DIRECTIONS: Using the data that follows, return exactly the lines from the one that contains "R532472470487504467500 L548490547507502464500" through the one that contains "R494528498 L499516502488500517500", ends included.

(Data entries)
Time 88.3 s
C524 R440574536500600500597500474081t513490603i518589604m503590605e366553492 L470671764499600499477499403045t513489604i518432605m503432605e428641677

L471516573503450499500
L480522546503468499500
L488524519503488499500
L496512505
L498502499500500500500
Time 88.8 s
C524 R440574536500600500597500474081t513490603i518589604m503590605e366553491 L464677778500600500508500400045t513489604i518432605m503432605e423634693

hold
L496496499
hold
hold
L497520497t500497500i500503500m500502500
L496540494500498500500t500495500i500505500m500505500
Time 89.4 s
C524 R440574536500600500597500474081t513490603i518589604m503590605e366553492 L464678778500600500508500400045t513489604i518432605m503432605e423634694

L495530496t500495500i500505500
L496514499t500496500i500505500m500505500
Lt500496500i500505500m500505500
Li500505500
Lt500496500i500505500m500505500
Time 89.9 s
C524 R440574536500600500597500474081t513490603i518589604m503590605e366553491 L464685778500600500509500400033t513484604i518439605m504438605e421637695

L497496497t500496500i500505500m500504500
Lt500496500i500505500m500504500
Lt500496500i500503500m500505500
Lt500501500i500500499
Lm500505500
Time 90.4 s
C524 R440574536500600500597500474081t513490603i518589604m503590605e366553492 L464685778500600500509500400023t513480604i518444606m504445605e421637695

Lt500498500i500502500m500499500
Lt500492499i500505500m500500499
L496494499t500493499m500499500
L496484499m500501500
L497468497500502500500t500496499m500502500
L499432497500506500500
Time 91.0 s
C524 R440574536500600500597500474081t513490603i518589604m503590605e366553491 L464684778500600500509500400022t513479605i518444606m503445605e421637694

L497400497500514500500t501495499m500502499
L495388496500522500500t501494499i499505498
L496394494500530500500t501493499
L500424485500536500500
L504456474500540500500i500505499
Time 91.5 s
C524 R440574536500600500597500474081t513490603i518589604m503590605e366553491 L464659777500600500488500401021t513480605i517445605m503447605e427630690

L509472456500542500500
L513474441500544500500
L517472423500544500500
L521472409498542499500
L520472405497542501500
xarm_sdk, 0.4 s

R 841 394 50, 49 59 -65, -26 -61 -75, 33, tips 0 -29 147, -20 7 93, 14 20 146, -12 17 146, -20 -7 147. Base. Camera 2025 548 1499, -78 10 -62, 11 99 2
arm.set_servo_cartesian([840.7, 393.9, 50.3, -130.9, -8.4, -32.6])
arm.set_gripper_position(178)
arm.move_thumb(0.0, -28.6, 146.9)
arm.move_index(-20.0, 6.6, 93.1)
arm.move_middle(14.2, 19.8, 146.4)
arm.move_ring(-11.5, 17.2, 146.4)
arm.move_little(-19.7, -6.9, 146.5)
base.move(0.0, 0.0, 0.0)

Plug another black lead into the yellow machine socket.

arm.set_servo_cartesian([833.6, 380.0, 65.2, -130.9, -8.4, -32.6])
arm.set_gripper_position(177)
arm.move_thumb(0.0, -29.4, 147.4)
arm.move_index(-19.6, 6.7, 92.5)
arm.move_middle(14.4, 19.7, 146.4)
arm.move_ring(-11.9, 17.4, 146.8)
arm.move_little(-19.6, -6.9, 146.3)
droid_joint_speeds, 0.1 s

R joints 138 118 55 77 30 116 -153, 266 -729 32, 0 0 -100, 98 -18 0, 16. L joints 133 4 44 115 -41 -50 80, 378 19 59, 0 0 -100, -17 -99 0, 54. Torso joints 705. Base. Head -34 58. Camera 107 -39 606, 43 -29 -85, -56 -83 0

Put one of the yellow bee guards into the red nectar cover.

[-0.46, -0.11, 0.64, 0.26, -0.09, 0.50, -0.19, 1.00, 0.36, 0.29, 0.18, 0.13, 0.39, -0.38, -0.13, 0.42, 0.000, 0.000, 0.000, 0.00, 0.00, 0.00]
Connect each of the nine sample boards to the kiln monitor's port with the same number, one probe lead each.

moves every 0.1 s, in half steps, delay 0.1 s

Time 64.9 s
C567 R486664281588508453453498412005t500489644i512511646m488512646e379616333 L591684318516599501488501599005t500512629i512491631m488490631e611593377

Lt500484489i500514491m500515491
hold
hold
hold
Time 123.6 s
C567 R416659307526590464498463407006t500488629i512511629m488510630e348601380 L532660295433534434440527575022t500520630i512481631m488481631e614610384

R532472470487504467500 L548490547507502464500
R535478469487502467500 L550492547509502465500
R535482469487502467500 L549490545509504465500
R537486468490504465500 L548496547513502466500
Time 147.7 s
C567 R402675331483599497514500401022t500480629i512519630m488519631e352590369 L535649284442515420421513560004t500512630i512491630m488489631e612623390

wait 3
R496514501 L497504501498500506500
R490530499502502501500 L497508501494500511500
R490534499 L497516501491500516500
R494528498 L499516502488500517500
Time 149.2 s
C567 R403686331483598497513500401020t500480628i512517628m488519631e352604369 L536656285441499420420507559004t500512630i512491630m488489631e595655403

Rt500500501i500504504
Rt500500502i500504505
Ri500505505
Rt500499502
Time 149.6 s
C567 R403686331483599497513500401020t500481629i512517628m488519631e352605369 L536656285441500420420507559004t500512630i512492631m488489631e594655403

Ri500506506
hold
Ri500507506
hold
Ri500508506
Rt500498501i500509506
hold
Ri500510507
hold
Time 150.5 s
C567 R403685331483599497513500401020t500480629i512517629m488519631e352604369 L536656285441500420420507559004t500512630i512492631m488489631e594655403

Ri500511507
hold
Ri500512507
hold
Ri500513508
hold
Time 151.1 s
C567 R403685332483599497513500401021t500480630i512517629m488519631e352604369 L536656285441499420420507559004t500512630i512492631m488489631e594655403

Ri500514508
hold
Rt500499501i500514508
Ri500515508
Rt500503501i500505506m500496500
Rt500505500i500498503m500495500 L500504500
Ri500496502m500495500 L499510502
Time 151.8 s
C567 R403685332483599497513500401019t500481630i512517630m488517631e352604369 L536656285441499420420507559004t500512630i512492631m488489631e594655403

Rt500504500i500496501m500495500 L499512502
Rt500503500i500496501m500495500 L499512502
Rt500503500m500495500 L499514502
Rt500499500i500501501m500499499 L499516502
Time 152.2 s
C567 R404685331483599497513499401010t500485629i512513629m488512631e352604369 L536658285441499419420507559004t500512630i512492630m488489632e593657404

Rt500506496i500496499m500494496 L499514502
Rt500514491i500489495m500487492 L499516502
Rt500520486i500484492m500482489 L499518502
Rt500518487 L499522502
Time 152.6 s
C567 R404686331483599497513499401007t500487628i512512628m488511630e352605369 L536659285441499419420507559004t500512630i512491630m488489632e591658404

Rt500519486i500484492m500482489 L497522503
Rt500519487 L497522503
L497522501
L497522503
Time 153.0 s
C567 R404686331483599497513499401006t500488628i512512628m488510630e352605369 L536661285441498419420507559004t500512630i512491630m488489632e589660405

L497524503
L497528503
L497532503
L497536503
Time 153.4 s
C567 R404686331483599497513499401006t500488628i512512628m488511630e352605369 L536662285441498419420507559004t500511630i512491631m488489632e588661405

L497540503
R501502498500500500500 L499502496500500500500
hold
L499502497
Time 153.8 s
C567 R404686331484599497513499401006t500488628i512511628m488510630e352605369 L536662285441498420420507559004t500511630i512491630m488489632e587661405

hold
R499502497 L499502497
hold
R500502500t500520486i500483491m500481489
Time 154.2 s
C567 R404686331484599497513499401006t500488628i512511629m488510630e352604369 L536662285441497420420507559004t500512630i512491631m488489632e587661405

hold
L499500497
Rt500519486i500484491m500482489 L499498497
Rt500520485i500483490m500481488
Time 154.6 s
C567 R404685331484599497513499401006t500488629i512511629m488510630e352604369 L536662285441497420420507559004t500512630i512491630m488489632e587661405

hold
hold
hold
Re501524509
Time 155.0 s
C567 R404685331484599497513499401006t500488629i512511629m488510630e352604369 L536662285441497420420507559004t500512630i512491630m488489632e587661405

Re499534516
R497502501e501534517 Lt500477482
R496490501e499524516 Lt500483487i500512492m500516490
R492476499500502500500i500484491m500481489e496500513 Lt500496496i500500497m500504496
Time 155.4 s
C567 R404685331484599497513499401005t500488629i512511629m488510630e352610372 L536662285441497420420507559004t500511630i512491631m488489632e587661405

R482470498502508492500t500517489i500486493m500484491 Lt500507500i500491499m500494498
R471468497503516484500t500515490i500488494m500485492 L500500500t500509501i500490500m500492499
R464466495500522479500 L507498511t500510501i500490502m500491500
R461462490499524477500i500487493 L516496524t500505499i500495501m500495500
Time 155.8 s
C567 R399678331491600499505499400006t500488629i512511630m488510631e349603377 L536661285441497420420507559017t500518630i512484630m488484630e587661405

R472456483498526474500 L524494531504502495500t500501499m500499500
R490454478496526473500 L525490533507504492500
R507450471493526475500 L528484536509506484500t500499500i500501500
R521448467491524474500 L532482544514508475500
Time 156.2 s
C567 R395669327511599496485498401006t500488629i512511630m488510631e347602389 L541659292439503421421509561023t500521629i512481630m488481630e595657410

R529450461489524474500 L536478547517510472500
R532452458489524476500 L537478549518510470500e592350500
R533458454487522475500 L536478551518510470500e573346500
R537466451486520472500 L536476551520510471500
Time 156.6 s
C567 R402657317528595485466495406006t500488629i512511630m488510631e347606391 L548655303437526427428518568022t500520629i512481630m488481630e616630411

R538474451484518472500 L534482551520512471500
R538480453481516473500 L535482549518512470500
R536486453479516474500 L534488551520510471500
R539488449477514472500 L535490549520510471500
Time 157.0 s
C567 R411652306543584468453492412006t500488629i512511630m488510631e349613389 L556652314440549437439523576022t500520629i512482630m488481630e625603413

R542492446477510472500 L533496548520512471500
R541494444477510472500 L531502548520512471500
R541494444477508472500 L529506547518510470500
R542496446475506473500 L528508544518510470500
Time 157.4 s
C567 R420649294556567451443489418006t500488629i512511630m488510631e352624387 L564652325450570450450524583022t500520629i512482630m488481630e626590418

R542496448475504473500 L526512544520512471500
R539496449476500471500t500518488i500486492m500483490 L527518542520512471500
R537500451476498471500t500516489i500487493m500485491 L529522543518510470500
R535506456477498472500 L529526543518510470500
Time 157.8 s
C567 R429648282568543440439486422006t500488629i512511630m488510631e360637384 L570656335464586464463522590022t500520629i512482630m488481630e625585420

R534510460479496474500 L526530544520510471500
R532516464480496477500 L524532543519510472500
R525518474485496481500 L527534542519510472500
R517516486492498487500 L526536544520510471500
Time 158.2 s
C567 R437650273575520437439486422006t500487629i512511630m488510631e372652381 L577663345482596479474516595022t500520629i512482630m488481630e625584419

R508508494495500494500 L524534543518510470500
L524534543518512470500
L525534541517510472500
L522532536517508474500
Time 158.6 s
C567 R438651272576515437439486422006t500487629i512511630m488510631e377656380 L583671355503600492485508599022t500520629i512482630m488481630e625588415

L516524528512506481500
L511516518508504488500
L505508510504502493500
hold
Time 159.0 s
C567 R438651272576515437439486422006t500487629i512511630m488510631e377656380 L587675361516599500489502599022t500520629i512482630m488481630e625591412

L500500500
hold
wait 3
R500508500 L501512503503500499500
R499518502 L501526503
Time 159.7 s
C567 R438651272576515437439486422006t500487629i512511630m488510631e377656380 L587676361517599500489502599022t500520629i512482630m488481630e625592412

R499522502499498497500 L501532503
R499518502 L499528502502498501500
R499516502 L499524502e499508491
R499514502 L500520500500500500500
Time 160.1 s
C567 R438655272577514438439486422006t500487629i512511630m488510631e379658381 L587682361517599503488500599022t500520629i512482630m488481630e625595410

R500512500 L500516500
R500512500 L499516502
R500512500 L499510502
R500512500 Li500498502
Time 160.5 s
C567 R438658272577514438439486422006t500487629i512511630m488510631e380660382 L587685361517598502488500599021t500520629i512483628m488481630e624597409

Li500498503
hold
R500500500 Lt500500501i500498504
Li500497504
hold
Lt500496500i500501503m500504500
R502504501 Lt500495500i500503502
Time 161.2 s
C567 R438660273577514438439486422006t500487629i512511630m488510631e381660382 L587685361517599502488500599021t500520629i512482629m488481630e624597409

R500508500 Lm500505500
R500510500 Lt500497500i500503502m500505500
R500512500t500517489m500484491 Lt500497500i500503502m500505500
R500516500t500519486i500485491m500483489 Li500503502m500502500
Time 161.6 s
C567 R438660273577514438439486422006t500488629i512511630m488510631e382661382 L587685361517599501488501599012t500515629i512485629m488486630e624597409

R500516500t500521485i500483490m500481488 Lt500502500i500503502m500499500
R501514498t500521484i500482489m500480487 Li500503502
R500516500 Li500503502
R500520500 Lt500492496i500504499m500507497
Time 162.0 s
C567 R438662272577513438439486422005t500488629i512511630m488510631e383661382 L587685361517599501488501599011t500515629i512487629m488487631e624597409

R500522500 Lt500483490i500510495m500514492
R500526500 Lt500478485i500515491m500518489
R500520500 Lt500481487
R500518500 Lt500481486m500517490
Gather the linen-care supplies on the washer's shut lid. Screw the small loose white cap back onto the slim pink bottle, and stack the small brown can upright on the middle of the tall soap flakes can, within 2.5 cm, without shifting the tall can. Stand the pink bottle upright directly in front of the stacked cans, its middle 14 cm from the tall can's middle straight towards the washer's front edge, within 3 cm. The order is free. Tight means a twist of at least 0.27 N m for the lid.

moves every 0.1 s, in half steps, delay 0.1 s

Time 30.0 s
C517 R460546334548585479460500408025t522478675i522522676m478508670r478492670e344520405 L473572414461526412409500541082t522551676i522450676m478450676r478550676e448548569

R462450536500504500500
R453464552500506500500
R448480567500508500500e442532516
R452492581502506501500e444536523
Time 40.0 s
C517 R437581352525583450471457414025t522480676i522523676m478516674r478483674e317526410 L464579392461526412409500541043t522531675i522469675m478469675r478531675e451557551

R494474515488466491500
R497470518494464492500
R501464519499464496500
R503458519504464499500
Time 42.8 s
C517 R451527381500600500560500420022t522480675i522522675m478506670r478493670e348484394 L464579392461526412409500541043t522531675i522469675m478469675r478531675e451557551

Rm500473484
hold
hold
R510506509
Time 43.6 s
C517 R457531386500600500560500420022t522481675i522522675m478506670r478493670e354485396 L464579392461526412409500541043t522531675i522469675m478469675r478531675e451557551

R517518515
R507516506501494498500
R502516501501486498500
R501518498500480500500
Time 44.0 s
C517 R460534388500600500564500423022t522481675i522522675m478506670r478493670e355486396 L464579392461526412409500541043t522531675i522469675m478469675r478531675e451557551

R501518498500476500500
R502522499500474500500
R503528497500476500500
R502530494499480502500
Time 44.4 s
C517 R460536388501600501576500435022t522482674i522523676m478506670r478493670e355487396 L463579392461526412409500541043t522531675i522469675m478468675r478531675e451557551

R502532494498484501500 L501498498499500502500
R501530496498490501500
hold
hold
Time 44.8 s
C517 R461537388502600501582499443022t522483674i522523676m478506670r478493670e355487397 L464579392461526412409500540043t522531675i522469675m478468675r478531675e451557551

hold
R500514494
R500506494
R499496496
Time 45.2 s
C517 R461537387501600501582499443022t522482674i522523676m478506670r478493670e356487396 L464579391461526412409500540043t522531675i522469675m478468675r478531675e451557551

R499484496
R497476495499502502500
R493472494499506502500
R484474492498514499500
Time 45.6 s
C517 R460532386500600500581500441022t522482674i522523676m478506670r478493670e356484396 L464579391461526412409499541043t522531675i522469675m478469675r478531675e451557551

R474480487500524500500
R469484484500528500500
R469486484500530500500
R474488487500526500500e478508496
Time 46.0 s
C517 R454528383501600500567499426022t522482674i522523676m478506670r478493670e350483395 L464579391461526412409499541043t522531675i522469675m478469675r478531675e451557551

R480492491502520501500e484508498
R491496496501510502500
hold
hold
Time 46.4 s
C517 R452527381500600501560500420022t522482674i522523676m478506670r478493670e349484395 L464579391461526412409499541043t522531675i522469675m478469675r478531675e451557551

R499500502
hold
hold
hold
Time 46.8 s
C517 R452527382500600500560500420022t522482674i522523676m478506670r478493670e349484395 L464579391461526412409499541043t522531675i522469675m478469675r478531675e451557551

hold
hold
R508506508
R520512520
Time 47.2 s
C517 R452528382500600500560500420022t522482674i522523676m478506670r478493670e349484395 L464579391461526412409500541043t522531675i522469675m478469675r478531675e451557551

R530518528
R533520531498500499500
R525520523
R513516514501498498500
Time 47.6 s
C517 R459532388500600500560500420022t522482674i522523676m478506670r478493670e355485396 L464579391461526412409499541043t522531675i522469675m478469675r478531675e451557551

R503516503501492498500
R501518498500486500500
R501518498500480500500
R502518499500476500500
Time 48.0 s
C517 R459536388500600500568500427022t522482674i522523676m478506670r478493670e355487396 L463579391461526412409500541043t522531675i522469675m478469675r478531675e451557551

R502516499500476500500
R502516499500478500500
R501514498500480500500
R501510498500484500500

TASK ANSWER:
R532472470487504467500 L548490547507502464500
R535478469487502467500 L550492547509502465500
R535482469487502467500 L549490545509504465500
R537486468490504465500 L548496547513502466500
Time 147.7 s
C567 R402675331483599497514500401022t500480629i512519630m488519631e352590369 L535649284442515420421513560004t500512630i512491630m488489631e612623390

wait 3
R496514501 L497504501498500506500
R490530499502502501500 L497508501494500511500
R490534499 L497516501491500516500
R494528498 L499516502488500517500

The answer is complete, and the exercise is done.